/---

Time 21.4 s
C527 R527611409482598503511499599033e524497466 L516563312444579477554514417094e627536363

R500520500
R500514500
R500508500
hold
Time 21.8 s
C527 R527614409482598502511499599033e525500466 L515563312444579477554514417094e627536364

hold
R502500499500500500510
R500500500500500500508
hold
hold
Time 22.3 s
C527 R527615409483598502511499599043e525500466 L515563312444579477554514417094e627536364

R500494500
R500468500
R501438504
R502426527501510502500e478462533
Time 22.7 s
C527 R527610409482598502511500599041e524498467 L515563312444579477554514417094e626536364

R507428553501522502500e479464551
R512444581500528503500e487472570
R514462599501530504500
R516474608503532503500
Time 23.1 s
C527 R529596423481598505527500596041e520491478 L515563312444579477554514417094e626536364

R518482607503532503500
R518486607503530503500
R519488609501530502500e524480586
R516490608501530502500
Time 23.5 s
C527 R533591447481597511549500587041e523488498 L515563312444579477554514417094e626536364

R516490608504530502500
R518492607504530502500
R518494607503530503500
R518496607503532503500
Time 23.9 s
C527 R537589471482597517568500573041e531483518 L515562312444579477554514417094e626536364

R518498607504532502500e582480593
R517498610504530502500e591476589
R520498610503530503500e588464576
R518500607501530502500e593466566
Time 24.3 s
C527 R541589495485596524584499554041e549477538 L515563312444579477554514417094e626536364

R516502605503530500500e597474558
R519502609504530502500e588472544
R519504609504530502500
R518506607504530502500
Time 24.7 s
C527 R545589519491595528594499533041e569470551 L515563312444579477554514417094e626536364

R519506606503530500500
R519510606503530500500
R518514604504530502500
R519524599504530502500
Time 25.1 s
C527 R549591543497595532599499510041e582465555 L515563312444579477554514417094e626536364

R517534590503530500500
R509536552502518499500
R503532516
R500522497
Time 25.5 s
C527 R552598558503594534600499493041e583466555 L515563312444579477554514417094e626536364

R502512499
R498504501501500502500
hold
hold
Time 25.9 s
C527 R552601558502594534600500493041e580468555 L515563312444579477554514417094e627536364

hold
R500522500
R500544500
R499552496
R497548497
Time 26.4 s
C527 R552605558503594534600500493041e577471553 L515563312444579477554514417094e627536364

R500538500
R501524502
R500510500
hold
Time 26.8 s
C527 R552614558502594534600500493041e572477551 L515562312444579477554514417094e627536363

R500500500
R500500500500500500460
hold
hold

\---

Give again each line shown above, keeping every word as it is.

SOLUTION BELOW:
Time 21.4 s
C527 R527611409482598503511499599033e524497466 L516563312444579477554514417094e627536363

R500520500
R500514500
R500508500
hold
Time 21.8 s
C527 R527614409482598502511499599033e525500466 L515563312444579477554514417094e627536364

hold
R502500499500500500510
R500500500500500500508
hold
hold
Time 22.3 s
C527 R527615409483598502511499599043e525500466 L515563312444579477554514417094e627536364

R500494500
R500468500
R501438504
R502426527501510502500e478462533
Time 22.7 s
C527 R527610409482598502511500599041e524498467 L515563312444579477554514417094e626536364

R507428553501522502500e479464551
R512444581500528503500e487472570
R514462599501530504500
R516474608503532503500
Time 23.1 s
C527 R529596423481598505527500596041e520491478 L515563312444579477554514417094e626536364

R518482607503532503500
R518486607503530503500
R519488609501530502500e524480586
R516490608501530502500
Time 23.5 s
C527 R533591447481597511549500587041e523488498 L515563312444579477554514417094e626536364

R516490608504530502500
R518492607504530502500
R518494607503530503500
R518496607503532503500
Time 23.9 s
C527 R537589471482597517568500573041e531483518 L515562312444579477554514417094e626536364

R518498607504532502500e582480593
R517498610504530502500e591476589
R520498610503530503500e588464576
R518500607501530502500e593466566
Time 24.3 s
C527 R541589495485596524584499554041e549477538 L515563312444579477554514417094e626536364

R516502605503530500500e597474558
R519502609504530502500e588472544
R519504609504530502500
R518506607504530502500
Time 24.7 s
C527 R545589519491595528594499533041e569470551 L515563312444579477554514417094e626536364

R519506606503530500500
R519510606503530500500
R518514604504530502500
R519524599504530502500
Time 25.1 s
C527 R549591543497595532599499510041e582465555 L515563312444579477554514417094e626536364

R517534590503530500500
R509536552502518499500
R503532516
R500522497
Time 25.5 s
C527 R552598558503594534600499493041e583466555 L515563312444579477554514417094e626536364

R502512499
R498504501501500502500
hold
hold
Time 25.9 s
C527 R552601558502594534600500493041e580468555 L515563312444579477554514417094e627536364

hold
R500522500
R500544500
R499552496
R497548497
Time 26.4 s
C527 R552605558503594534600500493041e577471553 L515563312444579477554514417094e627536364

R500538500
R501524502
R500510500
hold
Time 26.8 s
C527 R552614558502594534600500493041e572477551 L515562312444579477554514417094e627536363

R500500500
R500500500500500500460
hold
hold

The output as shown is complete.